Here's a link to test video result, final project video result, and result of combined vehicle and lane detection.
This project was really exciting to work on but it's a shame I had very little time to work on it. The implementation is far from perfect, but vehicle detection works quite well for the given project video. However, several things could be improved.
- One of the main drawbacks is that my detection pipeline is very slow (~4.5s per frame) and therefore cannot be used for real-time applications. Recent deep learning and CNN techniques like YOLO seem better suited in terms of detection accuracy and real-time performance. Therefore it would be worth evaluating these modern methods as an alternative to traditional computer vision and machine learning techniques such as used in this project.
- My algorithm pipeline would probably fail in real-world scenarios. For example, it would fail for objects different from vehicles/non-vehicles it was trained with such as motorbikes, cyclists and pedestrians. Perhaps if the training images from the same camera is used, the classifier accuracy would be better.
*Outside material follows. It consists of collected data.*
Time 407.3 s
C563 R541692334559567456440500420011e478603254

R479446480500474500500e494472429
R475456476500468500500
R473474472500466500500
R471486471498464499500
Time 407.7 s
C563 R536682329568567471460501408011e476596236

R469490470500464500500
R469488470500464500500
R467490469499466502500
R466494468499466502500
- Similar to advanced line detection limitations, there can be some false positives produced in cases such as shadow regions.
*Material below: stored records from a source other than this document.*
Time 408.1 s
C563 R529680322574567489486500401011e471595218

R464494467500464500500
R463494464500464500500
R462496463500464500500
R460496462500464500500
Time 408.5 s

- This was tested for only one video and therefore, it there can be some false positives produced in cases such as shadow regions.
- My implementation sums heat map over several historical frames and then thresholding eliminate false-positives and stabilise tracking of vehicles quite well. However, I would be inclined to explore a more robust approaches such as Kalman Filters for vehicle tracking.
- A simple method of improving processing speed would be to drop frames or scan frames at high frequency over high confidence heatmaps and lower at other reason. Kalman filter again, would be better in tracking with lower computation.
- Had there been sufficient time, I would integrate Advanced Lane Lines detection into this project. It would also be interesting to integrate an additional pipeline for using Traffic line classification to detect road signs.